This scheme that was floated under the Beti Bachao, Beti Padhao initiative, is a good option for parents to invest in their girl child’s future. Before we learn about the various advantages of the Sukanya Samriddhi Yojana, let’s understand the features –
Features of Sukanya Samriddhi Yojana
Only parents or legal guardians of a girl child can open an account on her behalf. A family can invest for up to 2 girls only.
The family must open the SSY account before the girl child attains the age of 10 years and the account matures after 21 years from the date of opening the account. However, this limit of 21 years is not applicable if the girl gets married before the expiry of the tenure. The Sukanya Samriddhi account will not be operational after the wedding.

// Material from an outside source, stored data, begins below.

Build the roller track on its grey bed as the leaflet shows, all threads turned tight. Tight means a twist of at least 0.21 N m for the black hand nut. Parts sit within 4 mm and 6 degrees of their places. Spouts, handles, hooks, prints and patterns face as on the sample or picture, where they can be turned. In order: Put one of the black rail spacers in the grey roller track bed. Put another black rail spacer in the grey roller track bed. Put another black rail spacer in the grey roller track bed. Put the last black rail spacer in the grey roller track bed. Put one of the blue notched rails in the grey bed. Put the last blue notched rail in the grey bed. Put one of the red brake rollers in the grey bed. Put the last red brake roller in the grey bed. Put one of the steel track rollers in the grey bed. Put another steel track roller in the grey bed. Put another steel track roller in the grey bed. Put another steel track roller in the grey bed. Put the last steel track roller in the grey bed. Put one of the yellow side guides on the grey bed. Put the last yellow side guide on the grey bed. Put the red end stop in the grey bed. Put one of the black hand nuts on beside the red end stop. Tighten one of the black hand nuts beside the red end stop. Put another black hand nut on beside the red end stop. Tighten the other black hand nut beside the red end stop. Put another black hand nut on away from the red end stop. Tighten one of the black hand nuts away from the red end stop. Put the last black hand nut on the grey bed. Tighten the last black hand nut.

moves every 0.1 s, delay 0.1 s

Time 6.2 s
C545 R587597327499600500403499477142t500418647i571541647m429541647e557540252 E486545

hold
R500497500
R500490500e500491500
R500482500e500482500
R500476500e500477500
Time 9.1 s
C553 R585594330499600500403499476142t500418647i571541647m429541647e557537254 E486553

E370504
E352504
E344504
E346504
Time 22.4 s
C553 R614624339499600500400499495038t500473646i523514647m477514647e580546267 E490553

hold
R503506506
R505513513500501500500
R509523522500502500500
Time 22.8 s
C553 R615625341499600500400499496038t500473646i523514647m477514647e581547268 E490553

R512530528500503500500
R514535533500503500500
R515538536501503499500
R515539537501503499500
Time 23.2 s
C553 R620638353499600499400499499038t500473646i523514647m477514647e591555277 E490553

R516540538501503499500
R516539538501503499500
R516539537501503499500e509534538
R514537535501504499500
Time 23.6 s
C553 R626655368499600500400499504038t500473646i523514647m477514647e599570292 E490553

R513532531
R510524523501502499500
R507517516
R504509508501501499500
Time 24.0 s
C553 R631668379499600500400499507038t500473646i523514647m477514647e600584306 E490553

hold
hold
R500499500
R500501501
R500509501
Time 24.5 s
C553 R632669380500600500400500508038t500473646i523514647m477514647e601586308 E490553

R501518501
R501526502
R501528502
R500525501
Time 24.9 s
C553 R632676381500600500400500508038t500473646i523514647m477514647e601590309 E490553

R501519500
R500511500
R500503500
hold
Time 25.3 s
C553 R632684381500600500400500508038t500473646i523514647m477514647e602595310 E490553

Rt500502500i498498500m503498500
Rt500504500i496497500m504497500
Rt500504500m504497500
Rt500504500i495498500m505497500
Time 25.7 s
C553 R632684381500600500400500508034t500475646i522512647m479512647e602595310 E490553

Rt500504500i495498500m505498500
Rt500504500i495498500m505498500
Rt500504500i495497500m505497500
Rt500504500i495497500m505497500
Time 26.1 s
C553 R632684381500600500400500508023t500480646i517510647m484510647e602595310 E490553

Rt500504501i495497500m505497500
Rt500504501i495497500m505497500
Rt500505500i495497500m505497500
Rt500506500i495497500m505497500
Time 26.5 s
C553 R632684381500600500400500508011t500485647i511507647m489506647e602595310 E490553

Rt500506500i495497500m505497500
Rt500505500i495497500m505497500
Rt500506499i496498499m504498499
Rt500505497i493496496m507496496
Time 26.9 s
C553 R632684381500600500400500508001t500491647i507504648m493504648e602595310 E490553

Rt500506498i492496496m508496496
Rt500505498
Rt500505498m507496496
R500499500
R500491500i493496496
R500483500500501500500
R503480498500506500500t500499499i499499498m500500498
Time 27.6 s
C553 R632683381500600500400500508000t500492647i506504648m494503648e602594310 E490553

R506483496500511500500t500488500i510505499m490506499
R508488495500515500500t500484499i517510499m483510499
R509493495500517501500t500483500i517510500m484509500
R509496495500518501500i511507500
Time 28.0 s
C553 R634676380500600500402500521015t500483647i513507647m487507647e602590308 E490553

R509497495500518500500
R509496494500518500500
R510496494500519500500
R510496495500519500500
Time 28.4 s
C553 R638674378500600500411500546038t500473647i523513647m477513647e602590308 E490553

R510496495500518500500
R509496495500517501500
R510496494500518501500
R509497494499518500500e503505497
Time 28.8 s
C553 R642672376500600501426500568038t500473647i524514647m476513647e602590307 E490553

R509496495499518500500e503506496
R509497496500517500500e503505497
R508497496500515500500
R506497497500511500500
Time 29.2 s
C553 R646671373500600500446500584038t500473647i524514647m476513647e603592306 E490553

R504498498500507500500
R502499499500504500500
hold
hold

The minimum amount that can be invested is ₹250 per year and the maximum amount can be ₹1,50,000 per year. If in any year the minimum amount is not invested, it is considered that the account is under default and the account can be revived on payment of a small penalty.
How does the Sukanya Samriddhi Yojana work?
A family can open an account for the girl child at a post office or authorised bank. While some prefer to physically visit the post office or bank for opening an account, most authorised banks also do this process online.
Every year a deposit has to be made into the SSY account and these deposits are to be made till the completion of 15 years from the date of opening the account. No deposits are to be made from the 16th to 21st year. These deposited amounts will continue to accumulate till maturity.
The account will earn an annual interest as fixed by the government of India. This interest is calculated on the lowest balance in the account between the close of the fifth day and the end of the month. Thus, it is advisable to make deposits within the first 4 days of a month.
On maturity, the child will receive the accumulated principal, as well as, accrued interest of the entire tenure. While the Sukanya Samriddhi Yojana account is opened and operated by the parents or guardian of the girl child, after the age of 18 the girl can operate her own account by submitting necessary documents.
Partial withdrawal of up to 50% of the accumulated amount is permitted only after the girl turns 18 years of age to meet specific requirements like higher education or marriage.
Premature closure is only permitted in case of the demise of the girl child, financial inability of the depositor to make contributions or the girl child getting married after attaining the age of 18 years.
Advantages of Sukanya Samriddhi Yojana
One of the biggest advantages of this government-backed product is the fixed returns that it provides to investors. At present, the interest rate of 7.6% per annum from this scheme is higher than the interest received from bank deposits and few other small savings scheme instruments, making it a reliable way for families to invest for the higher education or marriage of the girl child.
“While the interest returns from the SSY are higher than few other products, you must remember that the Government revises this rate quarterly and the trend has definitely been downward. From the 9.2% interest when this scheme was launched in 2015 to the 7.6% interest now, the reduction has been consistent and it is only expected to reduce over time”, explains Deepali Sen, founder partner at Srujan Financial Services LLP.
By investing in the Sukanya Samriddhi Yojana scheme, an investor will not only start securing the future of the girl child but also get tax benefits. The SSY scheme has the EEE (Exempt, Exempt, Exempt) status, that is, under Section 80C the annual deposits, interest accrued and the amount withdrawn on maturity are all exempted from tax up to ₹1,50,000 per year.
“The guaranteed interest is definitely a great way for families to accumulate a corpus for the girl child. However, the reducing interest rates coupled with a maximum limit of ₹1,50,000 contribution per year may be inadequate to meet the child’s needs. Hence the overall strategy for a family should be to combine equity investments along with contributions to the Sukanya Samriddhi Yojana”, says Sen.
Thus, for families looking at a fixed income product to supplement their equity investments for the higher education or wedding of their daughters, the Sukanya Samriddhi Yojana is a good option to look at.